Although the Color feature ranked with J the best and D the lowest, these colornames/letters are found at all price ranges. For Example, a J color does not automatically mean that a Diamond is worth much more. 

Looking at the chart that is cropped to a Price of $1,000, it is easier to see that the Color ranks do correspond roughly to how common each color class is. We see that J is the least common of the Colors, and the others are roughly ranked as more numerous or more commonly found the closer to the D end of the scale. 

Finally, from the individiaul plots we can tell that the actual price range and distribution is very large for each color, althought certian colors are more common at certain price ranges the range of prices is broadly distributed in the color categories. 

#More Price to Color Frequencies
```{r Plot_Price_Freq4}
#This code provides the table of Counts for Diamonds of this Color
table(pf$color)
#This code provides the table of Sums for Diamond's Prices of this Color
by(pf$price, pf$color, sum)
 
```

The above table lists the quantities of diamonds by color, and then sums the prices for all diamonds of that color.

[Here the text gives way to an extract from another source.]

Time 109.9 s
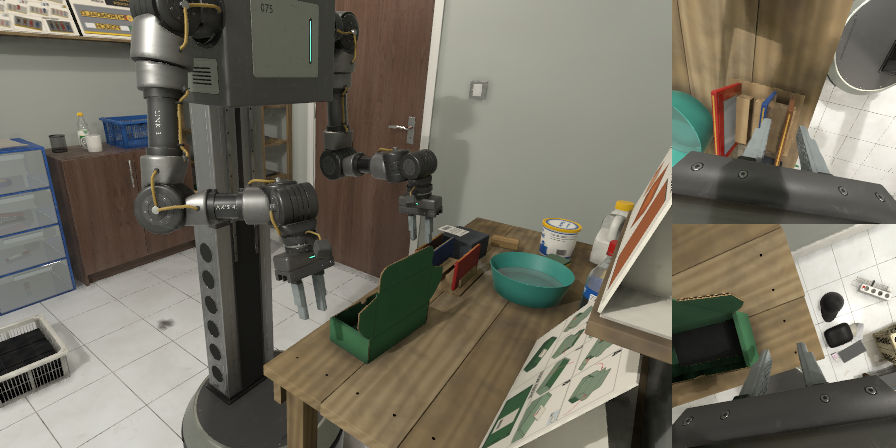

## Examining the Cut Variable
```{r Plot_Cut}
qplot(x = pf$cut, y= price, xlab = "cut",
      data= pf, 
      geom = "boxplot") +
  coord_cartesian(ylim = c(0, 18500))

```


Strangely the cuts, although graded on a scale from Fair to Ideal, do not seem to have a clearly positive relationship to increase in price.

In summary, several factors affect the price of a diamond in the dataset, with rare color, and size appearing as the two strongest predictors. But even the easiest relationship to see in size/carat is not necessarily fully predictive since there is considerable variation in the prices of the 2.5 - 5.0 carat price range. To determine a full understanding, a model or algorithm would need to be applied.